Fungi can plague garden tomato plants
By Doug Hartman
Extension Brown County Horticulture Assistant
BROWN COUNTY – Have you ever had brown spots on the lower leaves of your tomato plants causing the leaves to turn yellow and die? Well, you are not the only one.
There are two common diseases tomatoes can get which cause concern for gardeners, resulting in many calls to the Horticulture Help Desk.
The culprits responsible for these problems are early blight and Septoria leaf spot.
While these diseases are caused by different fungi, the symptoms created are very similar and management recommendations are the same.
The best management practices begin before the disease hits since with fungal issues it is always better to try and prevent rather than cure.
Below are steps you can take in an attempt to stay ahead of these problems.
1. Use varieties that are known to be resistant to early blight and Septoria leaf spot. Note “resistant” does not mean immune so you can’t always solve the problem this way.
2. Fungi thrive with humidity and leaf wetness. Decrease both by spacing out plants, thinning outside branches and watering at the base of the plant rather than overhead (to avoid wetting leaves). The more air flow you maintain within and between plants will help dry the leaves out more quickly.
3. At the base of your plants, place about an inch of mulch like straw, grass clippings (not chemically treated), shredded leaves, etc. This can help prevent fungal spores in the soil from splashing onto lower leaves during heavy rains.

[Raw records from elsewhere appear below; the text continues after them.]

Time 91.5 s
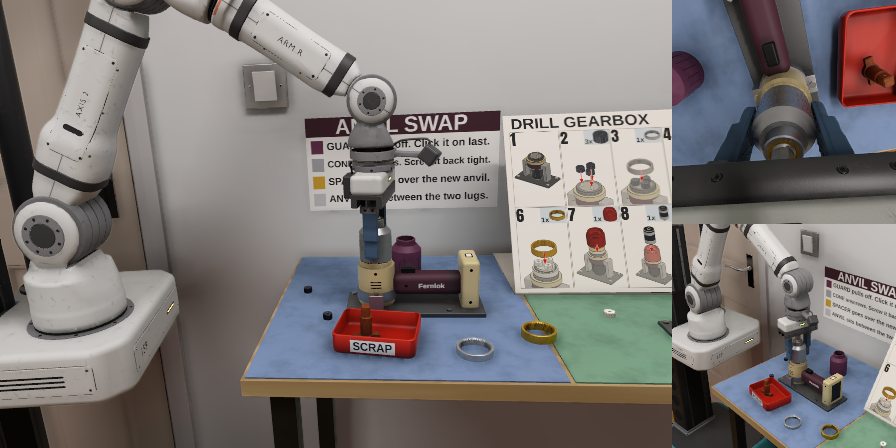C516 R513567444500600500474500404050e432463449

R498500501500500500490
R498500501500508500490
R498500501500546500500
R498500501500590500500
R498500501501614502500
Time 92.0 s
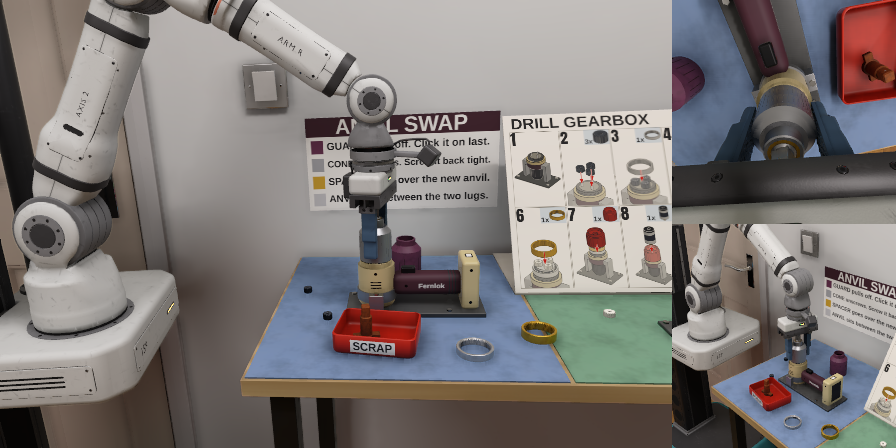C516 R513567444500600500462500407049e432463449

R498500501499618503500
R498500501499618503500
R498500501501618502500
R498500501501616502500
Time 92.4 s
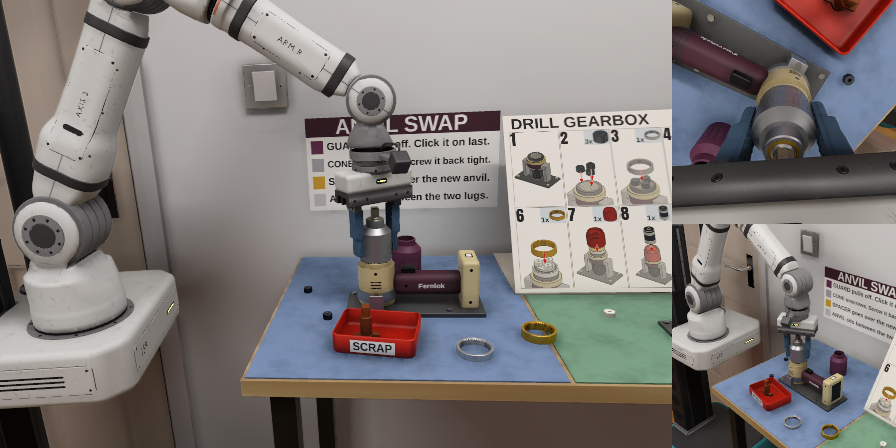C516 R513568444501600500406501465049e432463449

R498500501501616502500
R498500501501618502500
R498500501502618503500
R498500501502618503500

4. Rotate your tomato crops each year. This can be difficult in small gardens or raised beds but moving plants as much as possible to separate them from the fungal source can be helpful.

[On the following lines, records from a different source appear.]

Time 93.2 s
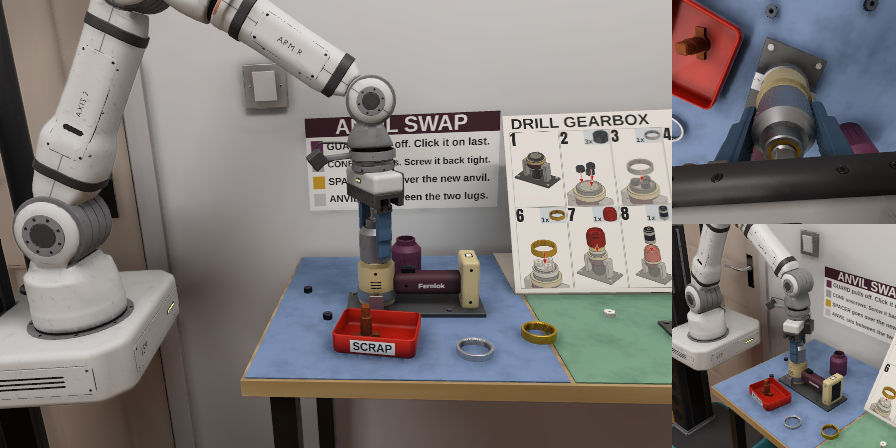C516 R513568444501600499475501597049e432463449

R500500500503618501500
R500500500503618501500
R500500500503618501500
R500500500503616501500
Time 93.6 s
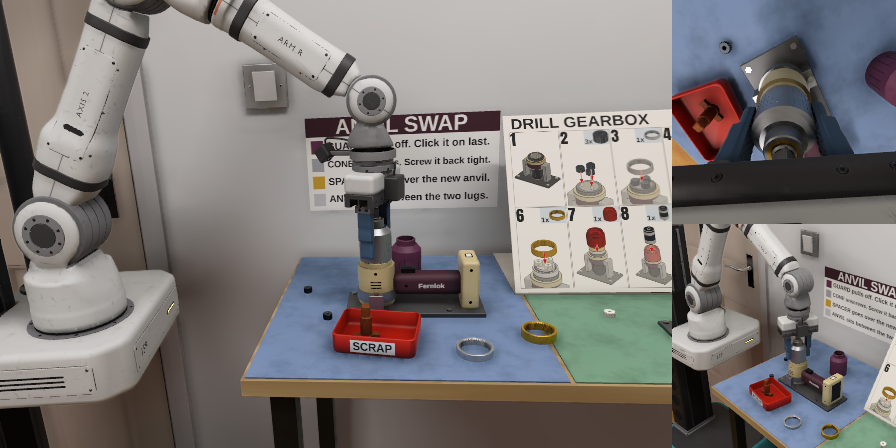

5. Prune out and destroy (burn or bury) infected leaves as soon as you see signs of infection. At the end of the season, dispose of any affected plants. If you compost, make sure the pile gets to at least 140 degrees to kill the fungal spores.
6. If necessary, apply fungicides labeled for use on vegetables. Products containing copper and chlorothalonil can be effective if applied before the fungus gets too established. Remember – fungicides prevent, not cure.
Black bottomed tomatoes
Another common issue we see each year is a physiological disorder known as blossom end rot.
Blossom end rot typically occurs on the first fruits formed by the plant while fruit produced later is not affected.
This disorder is evidenced by the rotting of the bottom of the tomato (blossom end) which, interestingly enough, is caused by lack of calcium in the plant.
In much of Northeastern Wisconsin, there is limestone bedrock which results in sufficient calcium in the soil.
But the problem lies in plants unable to take up the calcium that is present, primarily due to not enough water, too much water or inconsistent water.
To control blossom end rot, water your plants evenly throughout the season at the base (not overhead to avoid fungal issues) and do not overdo fertilizer since excessive nitrogen can compound the problem.
If your soil is low in calcium (determined by a soil test), add calcium sources, like bone meal, to boost levels.
Popular tomato varieties like Big Boy are more prone to end rot so a little research to determine varieties less prone to this condition while still meeting your culinary parameters is helpful.
As always, the Horticulture Help Desk at Extension Brown County is here to help you with any of your horticulture issues.